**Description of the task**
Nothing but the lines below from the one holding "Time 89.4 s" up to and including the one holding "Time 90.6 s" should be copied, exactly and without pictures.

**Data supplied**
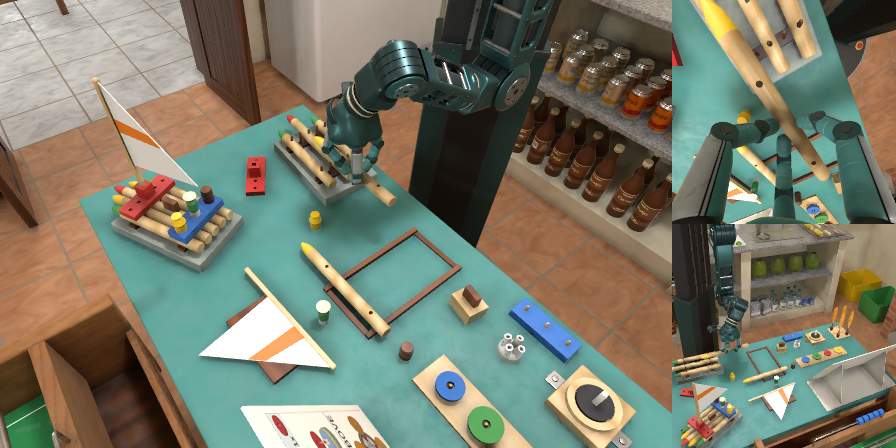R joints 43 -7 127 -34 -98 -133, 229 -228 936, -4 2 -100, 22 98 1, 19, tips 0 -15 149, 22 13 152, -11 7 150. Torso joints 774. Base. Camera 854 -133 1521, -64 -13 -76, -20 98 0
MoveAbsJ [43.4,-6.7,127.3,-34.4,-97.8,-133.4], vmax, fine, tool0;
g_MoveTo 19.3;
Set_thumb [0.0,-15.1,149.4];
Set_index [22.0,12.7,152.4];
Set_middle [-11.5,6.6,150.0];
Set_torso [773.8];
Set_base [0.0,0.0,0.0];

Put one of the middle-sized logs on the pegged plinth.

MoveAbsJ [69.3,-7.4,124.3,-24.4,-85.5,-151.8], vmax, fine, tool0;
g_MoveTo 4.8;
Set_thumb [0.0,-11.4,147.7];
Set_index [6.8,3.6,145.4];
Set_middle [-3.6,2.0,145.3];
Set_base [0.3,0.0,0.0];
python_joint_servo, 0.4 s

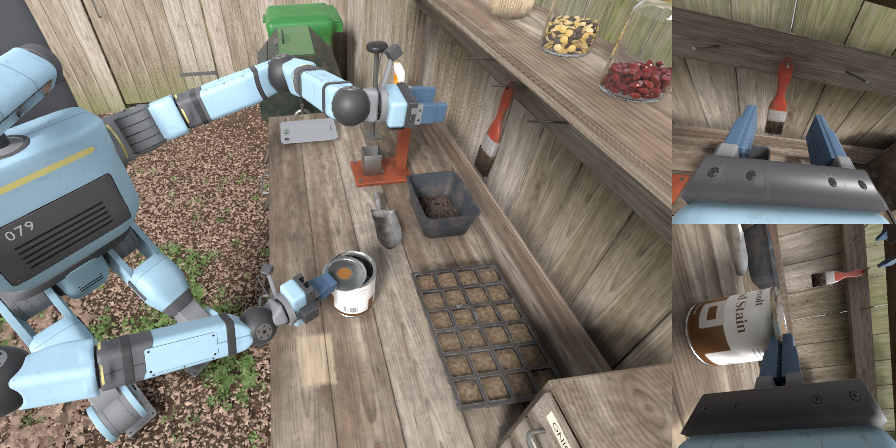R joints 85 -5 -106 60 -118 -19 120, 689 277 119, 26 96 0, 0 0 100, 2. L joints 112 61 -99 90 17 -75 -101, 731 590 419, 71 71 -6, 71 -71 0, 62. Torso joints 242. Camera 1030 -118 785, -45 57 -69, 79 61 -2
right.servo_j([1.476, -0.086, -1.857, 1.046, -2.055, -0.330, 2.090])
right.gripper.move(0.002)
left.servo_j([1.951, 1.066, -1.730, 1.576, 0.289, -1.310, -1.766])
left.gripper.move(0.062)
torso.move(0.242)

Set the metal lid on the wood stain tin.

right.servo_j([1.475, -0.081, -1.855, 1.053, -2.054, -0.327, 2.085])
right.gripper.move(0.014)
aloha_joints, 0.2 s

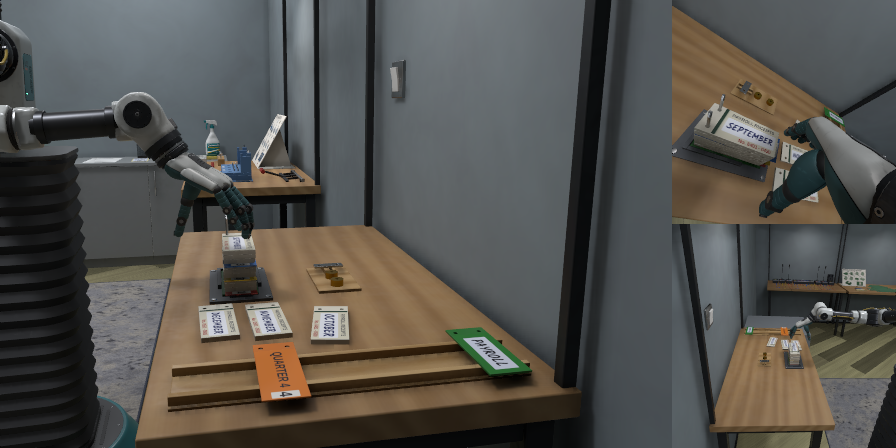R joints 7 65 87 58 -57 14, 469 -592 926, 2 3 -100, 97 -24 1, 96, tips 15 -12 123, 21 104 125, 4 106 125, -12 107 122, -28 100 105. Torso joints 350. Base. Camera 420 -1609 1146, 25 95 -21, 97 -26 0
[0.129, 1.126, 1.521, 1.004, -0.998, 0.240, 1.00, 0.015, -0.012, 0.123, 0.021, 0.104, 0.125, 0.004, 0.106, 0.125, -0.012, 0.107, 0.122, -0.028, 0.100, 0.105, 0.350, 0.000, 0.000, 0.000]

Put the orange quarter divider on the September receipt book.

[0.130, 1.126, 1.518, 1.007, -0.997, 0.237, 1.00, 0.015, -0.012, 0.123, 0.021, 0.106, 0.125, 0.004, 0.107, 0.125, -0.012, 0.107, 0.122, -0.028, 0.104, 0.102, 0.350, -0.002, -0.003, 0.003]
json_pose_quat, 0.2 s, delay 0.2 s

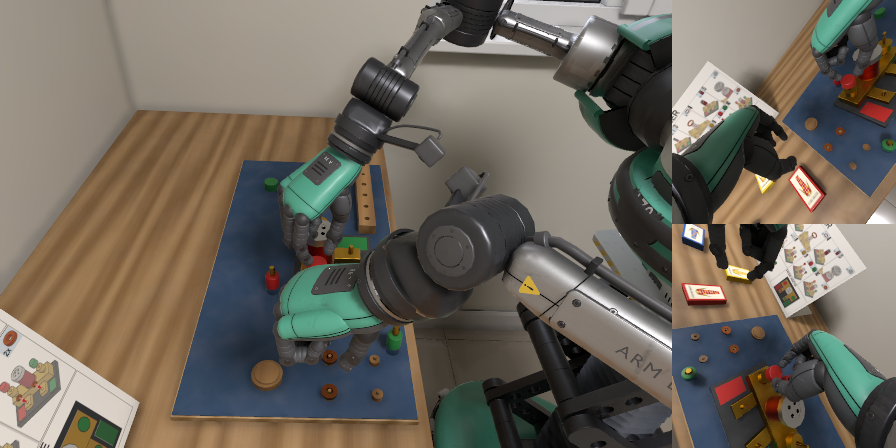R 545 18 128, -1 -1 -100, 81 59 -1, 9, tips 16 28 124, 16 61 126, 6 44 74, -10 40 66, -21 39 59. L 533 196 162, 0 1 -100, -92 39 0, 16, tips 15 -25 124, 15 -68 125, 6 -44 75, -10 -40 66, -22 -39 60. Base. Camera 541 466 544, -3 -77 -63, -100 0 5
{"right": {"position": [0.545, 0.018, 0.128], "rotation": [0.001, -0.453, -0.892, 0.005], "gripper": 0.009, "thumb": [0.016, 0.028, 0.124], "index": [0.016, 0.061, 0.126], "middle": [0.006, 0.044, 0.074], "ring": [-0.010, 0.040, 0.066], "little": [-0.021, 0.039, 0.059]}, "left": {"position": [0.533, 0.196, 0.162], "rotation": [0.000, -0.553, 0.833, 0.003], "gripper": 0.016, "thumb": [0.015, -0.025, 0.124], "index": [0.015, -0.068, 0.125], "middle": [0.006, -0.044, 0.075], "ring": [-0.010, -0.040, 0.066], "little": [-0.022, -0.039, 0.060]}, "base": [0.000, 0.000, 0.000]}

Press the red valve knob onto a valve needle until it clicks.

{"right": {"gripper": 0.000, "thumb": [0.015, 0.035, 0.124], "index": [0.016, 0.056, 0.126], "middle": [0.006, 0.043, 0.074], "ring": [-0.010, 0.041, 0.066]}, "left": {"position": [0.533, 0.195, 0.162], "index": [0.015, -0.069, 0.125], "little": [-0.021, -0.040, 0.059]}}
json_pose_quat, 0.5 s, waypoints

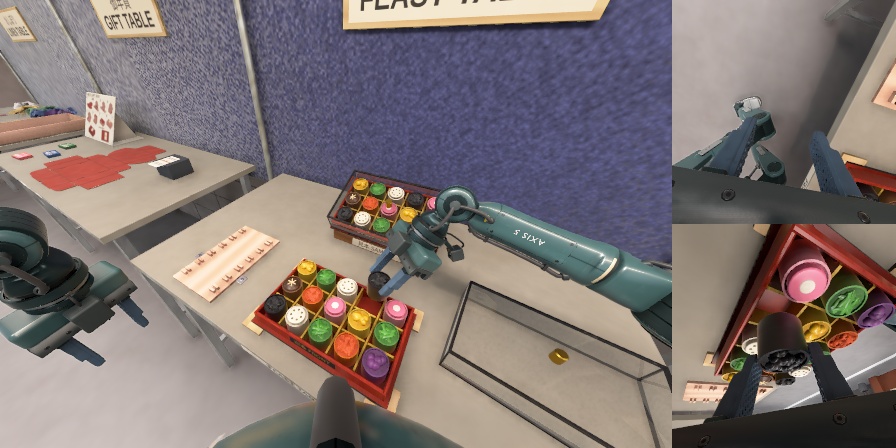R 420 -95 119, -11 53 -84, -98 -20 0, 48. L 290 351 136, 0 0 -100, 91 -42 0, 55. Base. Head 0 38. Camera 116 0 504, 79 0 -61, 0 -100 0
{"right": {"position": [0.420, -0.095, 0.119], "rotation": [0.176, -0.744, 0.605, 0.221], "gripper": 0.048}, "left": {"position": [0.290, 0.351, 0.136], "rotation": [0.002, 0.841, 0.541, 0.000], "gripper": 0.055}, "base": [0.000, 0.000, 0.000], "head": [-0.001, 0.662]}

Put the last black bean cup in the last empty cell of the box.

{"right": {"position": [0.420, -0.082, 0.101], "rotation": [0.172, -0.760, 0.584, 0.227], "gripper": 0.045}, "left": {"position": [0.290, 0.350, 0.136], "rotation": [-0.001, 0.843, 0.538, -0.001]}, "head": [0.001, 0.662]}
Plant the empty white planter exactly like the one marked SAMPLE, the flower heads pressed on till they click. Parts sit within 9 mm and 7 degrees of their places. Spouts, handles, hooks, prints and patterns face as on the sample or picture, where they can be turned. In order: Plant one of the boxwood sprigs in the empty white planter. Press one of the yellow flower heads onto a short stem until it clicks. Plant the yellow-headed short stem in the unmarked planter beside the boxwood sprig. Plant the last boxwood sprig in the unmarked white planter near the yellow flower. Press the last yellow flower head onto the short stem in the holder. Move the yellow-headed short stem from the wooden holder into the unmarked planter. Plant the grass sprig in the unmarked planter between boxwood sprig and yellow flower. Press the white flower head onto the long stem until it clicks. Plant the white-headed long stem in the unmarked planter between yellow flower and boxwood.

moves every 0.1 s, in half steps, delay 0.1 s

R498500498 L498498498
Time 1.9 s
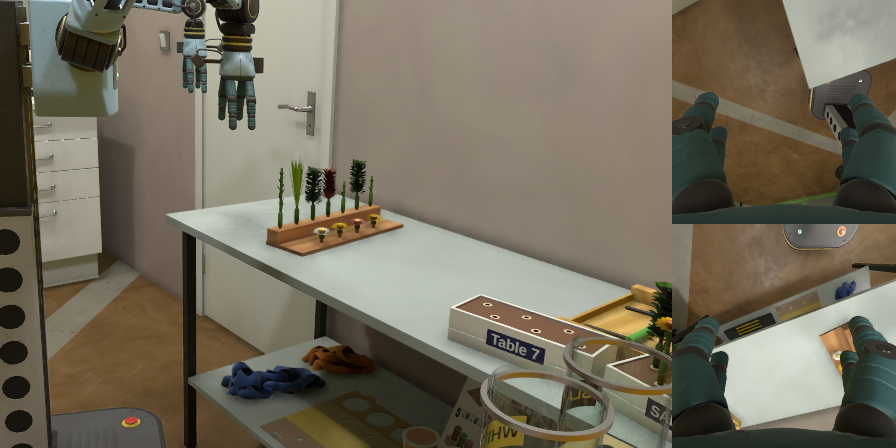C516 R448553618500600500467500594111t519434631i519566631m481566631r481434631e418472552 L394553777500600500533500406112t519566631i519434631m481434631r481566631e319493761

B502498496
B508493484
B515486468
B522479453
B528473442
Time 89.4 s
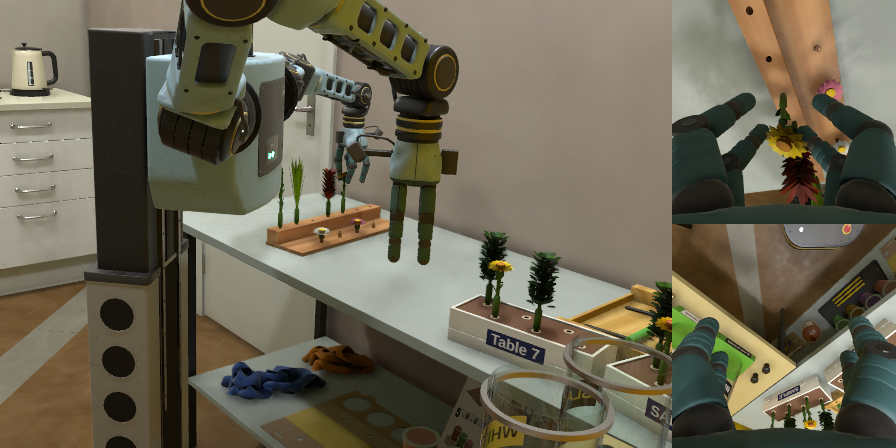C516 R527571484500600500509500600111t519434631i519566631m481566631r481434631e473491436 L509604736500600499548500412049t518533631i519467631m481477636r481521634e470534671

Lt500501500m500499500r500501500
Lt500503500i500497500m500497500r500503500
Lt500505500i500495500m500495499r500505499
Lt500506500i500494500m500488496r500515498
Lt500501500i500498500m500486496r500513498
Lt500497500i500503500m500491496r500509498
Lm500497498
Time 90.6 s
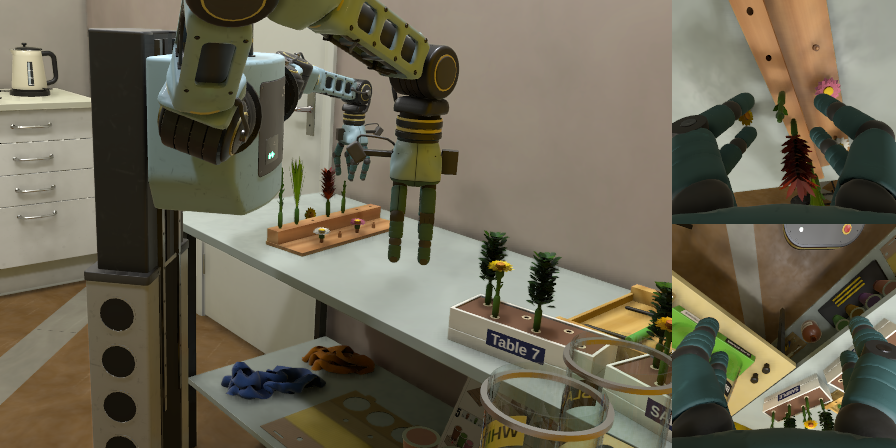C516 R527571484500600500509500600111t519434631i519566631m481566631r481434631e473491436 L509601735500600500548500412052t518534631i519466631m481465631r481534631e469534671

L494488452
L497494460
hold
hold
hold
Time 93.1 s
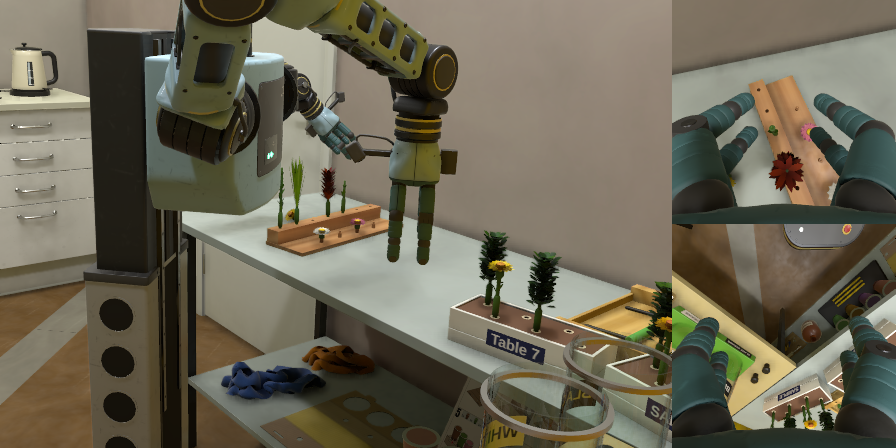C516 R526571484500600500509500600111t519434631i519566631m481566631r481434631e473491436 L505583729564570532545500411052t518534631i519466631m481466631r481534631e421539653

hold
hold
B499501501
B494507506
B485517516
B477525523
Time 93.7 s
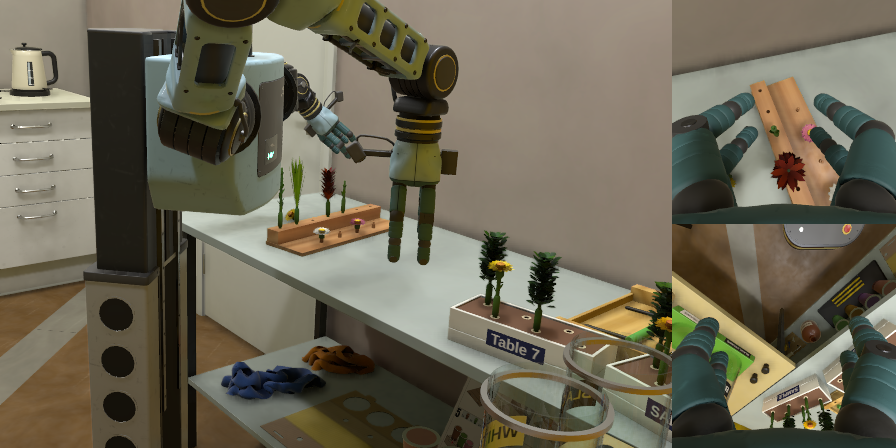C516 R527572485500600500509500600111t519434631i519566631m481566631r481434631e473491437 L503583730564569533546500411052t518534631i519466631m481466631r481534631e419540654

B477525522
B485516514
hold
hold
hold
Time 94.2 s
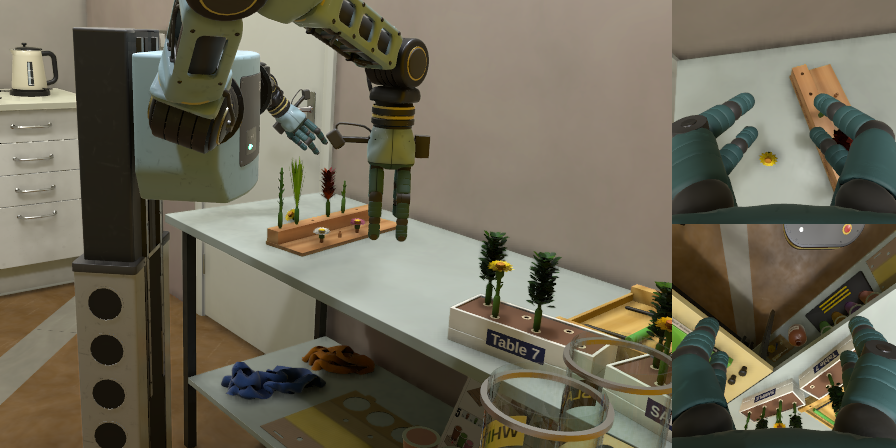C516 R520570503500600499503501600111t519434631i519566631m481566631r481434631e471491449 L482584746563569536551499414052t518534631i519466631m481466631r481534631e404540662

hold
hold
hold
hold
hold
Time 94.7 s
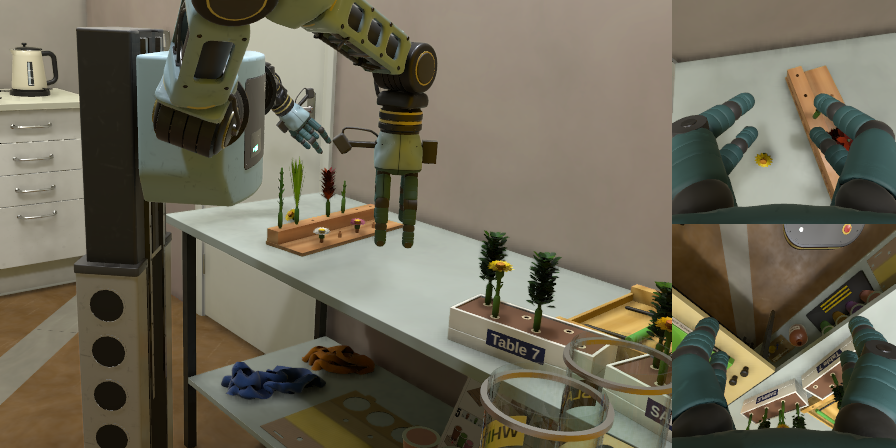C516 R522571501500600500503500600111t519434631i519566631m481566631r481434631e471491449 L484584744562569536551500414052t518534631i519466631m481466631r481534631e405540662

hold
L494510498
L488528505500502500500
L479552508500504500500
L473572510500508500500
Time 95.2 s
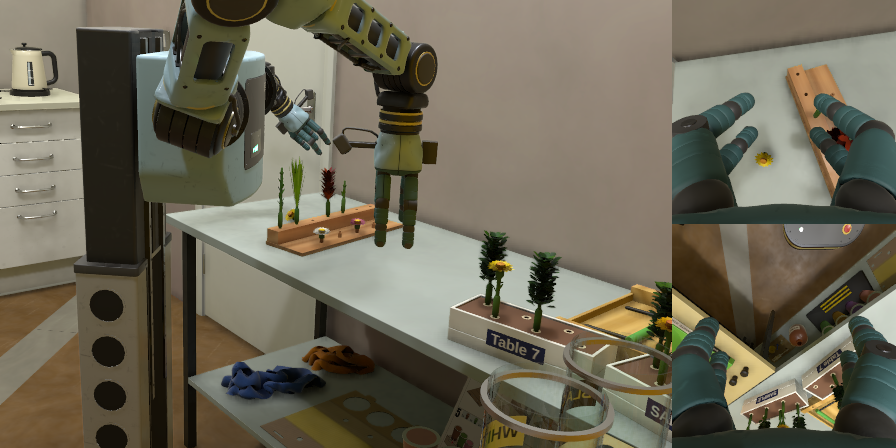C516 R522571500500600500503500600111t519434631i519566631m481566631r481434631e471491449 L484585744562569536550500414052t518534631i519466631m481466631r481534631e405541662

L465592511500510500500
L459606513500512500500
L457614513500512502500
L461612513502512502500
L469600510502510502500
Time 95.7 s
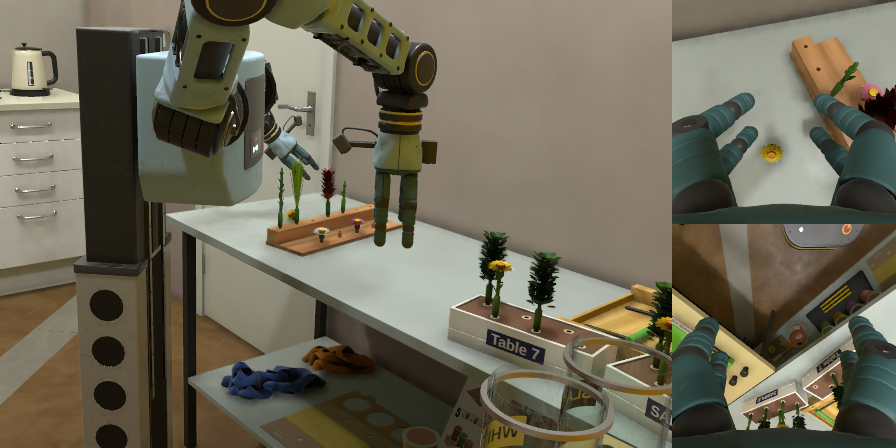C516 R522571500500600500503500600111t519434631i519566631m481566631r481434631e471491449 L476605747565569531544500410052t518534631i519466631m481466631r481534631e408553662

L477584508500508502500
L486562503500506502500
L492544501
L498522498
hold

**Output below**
Time 89.4 s
C516 R527571484500600500509500600111t519434631i519566631m481566631r481434631e473491436 L509604736500600499548500412049t518533631i519467631m481477636r481521634e470534671

Lt500501500m500499500r500501500
Lt500503500i500497500m500497500r500503500
Lt500505500i500495500m500495499r500505499
Lt500506500i500494500m500488496r500515498
Lt500501500i500498500m500486496r500513498
Lt500497500i500503500m500491496r500509498
Lm500497498
Time 90.6 s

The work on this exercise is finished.